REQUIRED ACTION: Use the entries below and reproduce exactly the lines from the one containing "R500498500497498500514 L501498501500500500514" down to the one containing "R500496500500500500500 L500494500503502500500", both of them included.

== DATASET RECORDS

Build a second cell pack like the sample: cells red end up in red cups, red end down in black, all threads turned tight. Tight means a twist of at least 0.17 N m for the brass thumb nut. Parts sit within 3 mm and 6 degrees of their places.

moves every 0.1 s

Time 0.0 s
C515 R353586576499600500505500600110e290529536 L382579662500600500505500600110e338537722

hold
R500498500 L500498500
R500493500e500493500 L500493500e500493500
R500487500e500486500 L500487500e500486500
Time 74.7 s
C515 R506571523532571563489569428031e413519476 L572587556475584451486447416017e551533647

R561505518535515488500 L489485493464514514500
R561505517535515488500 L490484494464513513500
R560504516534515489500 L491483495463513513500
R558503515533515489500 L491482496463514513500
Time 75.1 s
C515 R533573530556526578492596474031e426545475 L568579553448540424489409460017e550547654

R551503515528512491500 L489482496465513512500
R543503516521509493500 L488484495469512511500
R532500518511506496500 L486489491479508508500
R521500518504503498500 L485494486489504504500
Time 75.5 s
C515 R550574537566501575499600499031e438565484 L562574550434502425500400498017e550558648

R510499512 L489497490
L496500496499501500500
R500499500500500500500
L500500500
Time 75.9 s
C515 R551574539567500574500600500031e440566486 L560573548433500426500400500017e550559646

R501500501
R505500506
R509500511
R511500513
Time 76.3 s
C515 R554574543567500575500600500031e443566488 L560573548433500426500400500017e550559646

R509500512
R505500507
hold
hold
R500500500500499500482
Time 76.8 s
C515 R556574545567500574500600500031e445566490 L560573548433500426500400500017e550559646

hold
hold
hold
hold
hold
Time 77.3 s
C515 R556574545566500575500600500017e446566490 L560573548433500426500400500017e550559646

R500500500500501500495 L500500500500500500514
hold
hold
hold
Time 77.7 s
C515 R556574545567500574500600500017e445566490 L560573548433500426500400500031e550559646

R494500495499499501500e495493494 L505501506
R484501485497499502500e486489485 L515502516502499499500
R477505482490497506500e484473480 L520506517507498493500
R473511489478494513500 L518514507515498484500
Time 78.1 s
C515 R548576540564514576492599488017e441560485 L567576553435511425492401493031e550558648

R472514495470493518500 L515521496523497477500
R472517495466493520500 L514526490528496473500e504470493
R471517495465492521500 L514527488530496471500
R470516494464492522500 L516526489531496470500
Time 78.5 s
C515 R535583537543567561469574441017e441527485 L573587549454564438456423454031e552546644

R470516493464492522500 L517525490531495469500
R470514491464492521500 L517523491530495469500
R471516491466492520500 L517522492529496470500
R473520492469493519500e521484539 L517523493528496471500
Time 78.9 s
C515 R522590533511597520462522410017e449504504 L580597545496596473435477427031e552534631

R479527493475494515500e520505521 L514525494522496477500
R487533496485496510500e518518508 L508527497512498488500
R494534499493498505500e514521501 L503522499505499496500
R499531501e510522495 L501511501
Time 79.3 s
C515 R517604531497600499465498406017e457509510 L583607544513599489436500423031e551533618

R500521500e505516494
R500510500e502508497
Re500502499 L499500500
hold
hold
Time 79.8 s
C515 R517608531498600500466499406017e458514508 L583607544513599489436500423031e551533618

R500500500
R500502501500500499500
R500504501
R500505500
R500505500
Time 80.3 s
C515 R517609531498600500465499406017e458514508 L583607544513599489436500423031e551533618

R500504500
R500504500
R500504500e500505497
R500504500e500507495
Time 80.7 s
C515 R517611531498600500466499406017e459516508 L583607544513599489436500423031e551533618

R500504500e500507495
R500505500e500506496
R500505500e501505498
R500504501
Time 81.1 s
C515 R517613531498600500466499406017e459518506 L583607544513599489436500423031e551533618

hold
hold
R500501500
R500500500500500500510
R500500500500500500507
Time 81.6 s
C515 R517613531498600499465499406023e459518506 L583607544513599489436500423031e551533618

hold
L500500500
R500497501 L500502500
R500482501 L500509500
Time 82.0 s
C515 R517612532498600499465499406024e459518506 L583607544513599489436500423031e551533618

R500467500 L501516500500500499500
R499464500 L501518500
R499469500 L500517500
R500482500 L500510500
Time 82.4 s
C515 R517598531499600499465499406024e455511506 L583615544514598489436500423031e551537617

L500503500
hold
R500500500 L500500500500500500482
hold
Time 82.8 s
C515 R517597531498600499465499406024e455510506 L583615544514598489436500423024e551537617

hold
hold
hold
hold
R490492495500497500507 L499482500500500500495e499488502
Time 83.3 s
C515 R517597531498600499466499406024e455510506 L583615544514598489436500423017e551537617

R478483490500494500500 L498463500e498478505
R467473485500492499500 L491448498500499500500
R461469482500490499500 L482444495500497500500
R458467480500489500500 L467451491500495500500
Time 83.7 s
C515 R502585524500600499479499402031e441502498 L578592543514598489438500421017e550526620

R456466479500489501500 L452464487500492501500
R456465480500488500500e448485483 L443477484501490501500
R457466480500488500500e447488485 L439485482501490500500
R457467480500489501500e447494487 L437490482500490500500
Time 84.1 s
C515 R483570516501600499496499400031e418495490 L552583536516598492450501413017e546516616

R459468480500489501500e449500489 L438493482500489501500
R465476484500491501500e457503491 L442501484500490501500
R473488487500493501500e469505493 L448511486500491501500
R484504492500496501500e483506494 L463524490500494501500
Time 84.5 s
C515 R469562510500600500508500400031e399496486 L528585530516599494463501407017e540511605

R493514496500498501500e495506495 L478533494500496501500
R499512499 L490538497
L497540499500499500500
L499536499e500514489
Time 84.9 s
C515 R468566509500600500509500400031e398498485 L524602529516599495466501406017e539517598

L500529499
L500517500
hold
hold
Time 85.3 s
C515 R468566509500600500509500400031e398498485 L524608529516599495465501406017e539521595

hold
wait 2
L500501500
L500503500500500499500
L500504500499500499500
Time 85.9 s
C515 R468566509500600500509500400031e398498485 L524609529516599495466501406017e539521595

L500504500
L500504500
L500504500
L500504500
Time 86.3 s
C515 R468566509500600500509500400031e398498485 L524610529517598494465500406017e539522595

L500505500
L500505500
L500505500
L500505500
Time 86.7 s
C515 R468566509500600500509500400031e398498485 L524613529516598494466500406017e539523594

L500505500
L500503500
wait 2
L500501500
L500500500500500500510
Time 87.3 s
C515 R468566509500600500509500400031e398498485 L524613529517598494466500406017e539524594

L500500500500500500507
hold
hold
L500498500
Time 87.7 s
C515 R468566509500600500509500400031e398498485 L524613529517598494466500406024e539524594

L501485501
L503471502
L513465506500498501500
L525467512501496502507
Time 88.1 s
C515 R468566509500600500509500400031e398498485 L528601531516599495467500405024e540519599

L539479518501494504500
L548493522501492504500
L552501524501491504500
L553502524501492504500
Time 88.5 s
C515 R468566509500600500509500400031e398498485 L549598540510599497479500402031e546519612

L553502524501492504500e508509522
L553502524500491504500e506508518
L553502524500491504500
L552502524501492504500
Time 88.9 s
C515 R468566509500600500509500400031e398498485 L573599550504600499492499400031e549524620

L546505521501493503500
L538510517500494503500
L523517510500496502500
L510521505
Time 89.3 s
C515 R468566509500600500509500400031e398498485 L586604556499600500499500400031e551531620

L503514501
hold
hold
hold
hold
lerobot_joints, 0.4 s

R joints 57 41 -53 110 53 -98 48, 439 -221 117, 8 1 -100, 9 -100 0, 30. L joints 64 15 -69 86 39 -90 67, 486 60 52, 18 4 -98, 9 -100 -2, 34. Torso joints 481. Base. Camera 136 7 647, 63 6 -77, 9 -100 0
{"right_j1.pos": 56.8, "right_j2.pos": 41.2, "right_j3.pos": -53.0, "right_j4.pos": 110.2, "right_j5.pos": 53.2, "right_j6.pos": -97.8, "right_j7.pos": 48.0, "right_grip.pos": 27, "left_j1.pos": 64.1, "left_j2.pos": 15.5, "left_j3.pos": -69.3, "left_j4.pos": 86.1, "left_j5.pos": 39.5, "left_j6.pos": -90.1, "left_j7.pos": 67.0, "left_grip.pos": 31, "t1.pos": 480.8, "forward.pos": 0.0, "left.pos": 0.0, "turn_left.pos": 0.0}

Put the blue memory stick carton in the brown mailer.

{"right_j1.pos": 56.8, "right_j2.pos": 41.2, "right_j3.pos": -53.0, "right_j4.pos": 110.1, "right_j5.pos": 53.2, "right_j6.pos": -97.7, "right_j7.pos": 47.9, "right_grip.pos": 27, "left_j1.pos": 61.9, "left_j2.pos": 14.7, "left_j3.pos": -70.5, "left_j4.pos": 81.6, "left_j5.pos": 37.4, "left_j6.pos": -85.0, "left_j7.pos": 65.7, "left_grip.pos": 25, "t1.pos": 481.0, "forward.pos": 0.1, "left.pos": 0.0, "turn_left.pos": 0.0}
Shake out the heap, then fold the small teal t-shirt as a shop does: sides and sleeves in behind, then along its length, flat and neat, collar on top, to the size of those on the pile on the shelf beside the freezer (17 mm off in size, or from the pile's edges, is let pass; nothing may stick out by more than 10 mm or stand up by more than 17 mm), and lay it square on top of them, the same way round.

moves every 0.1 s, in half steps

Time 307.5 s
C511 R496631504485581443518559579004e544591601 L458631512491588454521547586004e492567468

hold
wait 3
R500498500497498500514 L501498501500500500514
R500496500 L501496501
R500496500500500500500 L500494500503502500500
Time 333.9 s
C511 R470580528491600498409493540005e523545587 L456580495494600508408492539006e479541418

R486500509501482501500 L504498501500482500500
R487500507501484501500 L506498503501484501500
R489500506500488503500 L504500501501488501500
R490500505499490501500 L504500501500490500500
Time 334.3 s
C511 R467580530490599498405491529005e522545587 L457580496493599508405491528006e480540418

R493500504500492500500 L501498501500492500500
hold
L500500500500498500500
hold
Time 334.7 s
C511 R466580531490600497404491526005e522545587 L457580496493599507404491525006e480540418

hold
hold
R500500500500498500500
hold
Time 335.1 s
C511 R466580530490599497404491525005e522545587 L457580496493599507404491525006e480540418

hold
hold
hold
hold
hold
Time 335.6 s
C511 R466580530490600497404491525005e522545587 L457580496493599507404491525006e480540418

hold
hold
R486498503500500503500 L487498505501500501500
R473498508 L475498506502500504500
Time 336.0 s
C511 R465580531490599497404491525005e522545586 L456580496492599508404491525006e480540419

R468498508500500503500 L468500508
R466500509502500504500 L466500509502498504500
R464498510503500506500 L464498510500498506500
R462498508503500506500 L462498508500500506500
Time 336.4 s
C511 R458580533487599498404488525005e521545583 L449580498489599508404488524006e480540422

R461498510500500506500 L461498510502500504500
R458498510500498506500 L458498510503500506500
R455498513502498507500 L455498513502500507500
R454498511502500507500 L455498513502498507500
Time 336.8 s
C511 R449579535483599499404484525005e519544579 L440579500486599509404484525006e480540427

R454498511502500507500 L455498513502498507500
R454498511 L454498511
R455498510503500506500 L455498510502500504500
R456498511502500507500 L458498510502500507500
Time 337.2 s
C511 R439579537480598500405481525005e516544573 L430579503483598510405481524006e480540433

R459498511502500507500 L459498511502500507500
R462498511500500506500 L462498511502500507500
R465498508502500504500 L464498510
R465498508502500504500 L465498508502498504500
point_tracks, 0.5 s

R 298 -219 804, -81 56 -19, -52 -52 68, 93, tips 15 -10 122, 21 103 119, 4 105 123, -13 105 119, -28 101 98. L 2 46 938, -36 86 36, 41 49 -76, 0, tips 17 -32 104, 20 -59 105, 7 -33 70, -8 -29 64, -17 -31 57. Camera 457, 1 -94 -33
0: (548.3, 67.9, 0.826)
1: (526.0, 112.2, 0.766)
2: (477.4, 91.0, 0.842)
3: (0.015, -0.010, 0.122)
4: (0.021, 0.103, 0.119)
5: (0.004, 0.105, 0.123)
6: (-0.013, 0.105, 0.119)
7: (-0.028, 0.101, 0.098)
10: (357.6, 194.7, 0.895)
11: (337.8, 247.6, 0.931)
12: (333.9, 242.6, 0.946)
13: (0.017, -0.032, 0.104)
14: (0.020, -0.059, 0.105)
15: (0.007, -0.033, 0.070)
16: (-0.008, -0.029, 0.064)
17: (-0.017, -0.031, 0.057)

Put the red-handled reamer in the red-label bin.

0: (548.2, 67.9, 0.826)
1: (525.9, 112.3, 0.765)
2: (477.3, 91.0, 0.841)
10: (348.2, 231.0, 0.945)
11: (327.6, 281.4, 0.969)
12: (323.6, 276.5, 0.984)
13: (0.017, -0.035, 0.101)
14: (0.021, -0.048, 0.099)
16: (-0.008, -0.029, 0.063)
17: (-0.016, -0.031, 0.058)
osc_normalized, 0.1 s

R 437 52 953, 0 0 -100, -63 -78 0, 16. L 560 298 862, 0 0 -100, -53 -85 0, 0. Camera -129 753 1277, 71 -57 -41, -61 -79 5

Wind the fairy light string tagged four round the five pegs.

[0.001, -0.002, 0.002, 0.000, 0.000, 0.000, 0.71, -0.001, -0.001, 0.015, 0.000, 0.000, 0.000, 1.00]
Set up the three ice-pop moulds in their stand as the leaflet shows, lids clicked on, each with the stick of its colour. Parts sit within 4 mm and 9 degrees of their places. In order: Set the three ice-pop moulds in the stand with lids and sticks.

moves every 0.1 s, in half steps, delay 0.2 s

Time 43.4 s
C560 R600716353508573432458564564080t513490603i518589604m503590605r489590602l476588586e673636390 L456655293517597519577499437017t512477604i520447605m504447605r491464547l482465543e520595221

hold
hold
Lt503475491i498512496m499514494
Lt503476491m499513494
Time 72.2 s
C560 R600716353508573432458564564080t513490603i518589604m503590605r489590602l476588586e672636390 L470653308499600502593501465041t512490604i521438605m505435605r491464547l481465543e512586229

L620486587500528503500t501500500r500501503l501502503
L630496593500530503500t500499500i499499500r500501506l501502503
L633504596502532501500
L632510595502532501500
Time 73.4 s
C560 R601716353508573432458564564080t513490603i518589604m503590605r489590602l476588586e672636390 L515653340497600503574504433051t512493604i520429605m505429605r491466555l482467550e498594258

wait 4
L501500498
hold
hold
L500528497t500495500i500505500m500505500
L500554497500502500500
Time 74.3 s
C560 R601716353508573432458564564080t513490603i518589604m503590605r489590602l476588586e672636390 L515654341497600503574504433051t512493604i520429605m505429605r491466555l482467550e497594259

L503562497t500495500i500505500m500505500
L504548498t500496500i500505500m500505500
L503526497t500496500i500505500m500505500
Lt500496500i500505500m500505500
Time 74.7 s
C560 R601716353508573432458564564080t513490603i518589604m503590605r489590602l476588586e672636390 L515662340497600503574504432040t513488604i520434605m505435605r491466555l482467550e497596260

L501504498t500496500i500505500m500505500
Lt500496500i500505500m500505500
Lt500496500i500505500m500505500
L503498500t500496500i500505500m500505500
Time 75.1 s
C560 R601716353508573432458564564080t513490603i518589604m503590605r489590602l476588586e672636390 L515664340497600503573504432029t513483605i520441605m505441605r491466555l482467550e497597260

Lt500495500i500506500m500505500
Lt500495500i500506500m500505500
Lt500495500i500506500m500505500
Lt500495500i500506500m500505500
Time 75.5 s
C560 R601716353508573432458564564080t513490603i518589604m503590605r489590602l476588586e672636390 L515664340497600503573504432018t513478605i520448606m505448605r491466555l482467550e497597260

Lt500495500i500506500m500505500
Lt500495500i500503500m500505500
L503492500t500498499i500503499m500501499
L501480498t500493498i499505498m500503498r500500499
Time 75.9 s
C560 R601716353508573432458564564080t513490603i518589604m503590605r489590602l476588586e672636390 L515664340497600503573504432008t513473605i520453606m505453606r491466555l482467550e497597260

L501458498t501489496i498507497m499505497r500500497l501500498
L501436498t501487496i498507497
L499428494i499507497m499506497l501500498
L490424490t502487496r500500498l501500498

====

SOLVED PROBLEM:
R500498500497498500514 L501498501500500500514
R500496500 L501496501
R500496500500500500500 L500494500503502500500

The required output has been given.